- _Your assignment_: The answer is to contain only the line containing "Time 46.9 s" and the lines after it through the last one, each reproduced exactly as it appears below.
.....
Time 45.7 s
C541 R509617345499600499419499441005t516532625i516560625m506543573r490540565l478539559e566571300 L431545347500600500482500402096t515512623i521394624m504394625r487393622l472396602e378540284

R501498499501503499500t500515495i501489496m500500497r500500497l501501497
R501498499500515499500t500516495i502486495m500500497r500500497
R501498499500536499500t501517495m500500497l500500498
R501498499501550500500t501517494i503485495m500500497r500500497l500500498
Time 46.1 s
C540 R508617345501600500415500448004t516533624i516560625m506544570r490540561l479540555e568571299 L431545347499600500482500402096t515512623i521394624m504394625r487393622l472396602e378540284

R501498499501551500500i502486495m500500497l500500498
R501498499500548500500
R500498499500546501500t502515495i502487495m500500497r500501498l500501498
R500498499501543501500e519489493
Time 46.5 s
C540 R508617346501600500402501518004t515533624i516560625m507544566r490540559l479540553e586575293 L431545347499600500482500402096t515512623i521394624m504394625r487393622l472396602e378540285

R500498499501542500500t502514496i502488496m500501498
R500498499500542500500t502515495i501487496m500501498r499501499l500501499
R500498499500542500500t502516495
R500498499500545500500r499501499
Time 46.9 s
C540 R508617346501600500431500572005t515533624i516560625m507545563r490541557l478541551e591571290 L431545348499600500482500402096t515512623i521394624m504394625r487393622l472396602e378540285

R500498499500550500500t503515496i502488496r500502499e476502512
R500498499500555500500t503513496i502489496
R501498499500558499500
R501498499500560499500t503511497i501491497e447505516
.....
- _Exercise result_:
Time 46.9 s
C540 R508617346501600500431500572005t515533624i516560625m507545563r490541557l478541551e591571290 L431545348499600500482500402096t515512623i521394624m504394625r487393622l472396602e378540285

R500498499500550500500t503515496i502488496r500502499e476502512
R500498499500555500500t503513496i502489496
R501498499500558499500
R501498499500560499500t503511497i501491497e447505516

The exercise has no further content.